I also recognize that I am unusually busy these days. The moving vans will arrive and start packing us up in T-minus eleven days. And for every chore I mark off our list two more that I hadn’t thought of get added. Not only are we moving to a new state, but we are trying to sell our house and our truck. And dealing with property and finances in the aftermath of my father-in-laws death. I feel like I have a hundred and one things to think about. There is just so much that needs to get done, and I have to organize it all. My brain is like an overstuffed filing cabinet, and the drawers won’t shut.
I just want to breathe deeply of that childhood memory of freedom, where there was nothing to think about other than what was right in front of me. To tell the truth I lived in my head a lot as a child, in my head or in a book.

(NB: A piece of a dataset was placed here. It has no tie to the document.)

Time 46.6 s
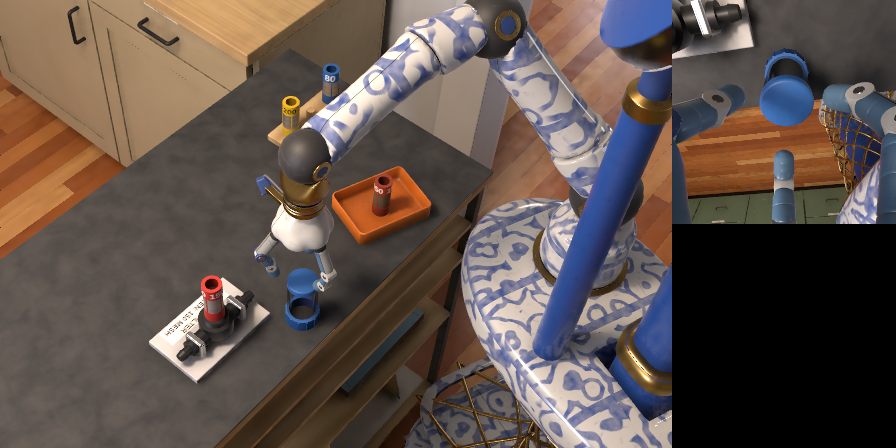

But I also spent a lot of time outside, wandering in woods, through the neighborhood, into empty houses or construction sites. I climbed trees and lay in the grass. The hours after school and before dinner were mine. I had no responsibility, except to my own whims. There was no credit card debt, no car to fix, no home to sell. Just my hands getting dirty and my shoes getting worn.
I still love to walk outside. Nature renews me. It is the most likely place I could catch a glimpse of that white unicorn. But for now, all I can do is hope that there is still freedom to be had, that life does slow down sometimes, and that even grown-ups, mothers and wives can catch the elusive magic of freedom.

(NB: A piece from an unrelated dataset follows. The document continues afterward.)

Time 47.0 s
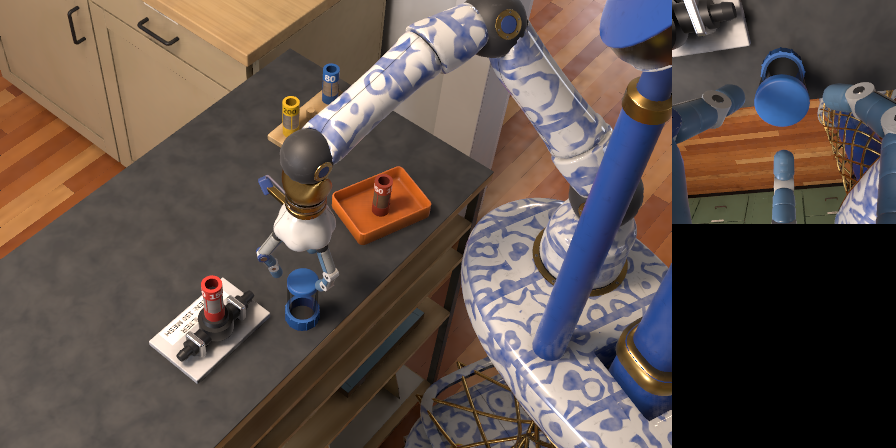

Just how many shoes does one woman need? Apparently 19 fewer than were taking up my precious closet space yesterday. That still leaves me 29 pairs, including classic black pumps, Dansko wedges, Vibram barefoot running shoes, plaid Rocketdogs, and, of course, my Doc Martens.
For some people (men) shoes are just utilitarian. They have one pair for work and one for play. Some people are classy and just have a few really expensive pairs. But I buy shoes like I buy t-shirts, funky bracelets, or winter caps, that is, if it gives me that special happy feeling then it is welcome to join the family.
You know what else gives me a happy feeling? Getting rid of clutter. And since we are moving in two weeks I have been getting rid of lots of junk. Hence the 19 pairs of shoes stepping out to join some Goodwill shopper’s happy family.
As I am bagging things up to give away or throw out I am wondering why I have so much clutter. I blame it on having a big house. We have TWO rooms in the basement just for storage. They are like a giant version of those dumping ground drawers we all have in the kitchen. When we lived in a small apartment, space was at a premium and we couldn’t afford the clutter. But, over the last four years, it has been all too easy just to relocate rarely used kitchen utensils, old video game systems, and VHS tapes into the “coal room” in the basement. The coal room: a mausoleum for useless and obsolete items.
And speaking of useless, why do I still have bras in my underwear drawer? I mean, I have a few mastectomy bras, but I really don’t need to be hanging on to old push-up bras or demi-cups. I haven’t needed those since last December. Oh yeah, and those extra panties that I only wore once a month, you know, our grungerwear? I tossed those too, since I am officially in menopause. While I was at it I got rid of the jeans that were 3 sizes too small, because this is my body now and when I do lose weight I can reward myself by buying some new jeans. (And maybe some new shoes too.)
Hopefully I will have the energy to keep this purging up and not find myself, the day before the movers arrive, emptying whole drawers of mystery keys, broken rubber bands, and single batteries into boxes labeled “Kitchen Items.”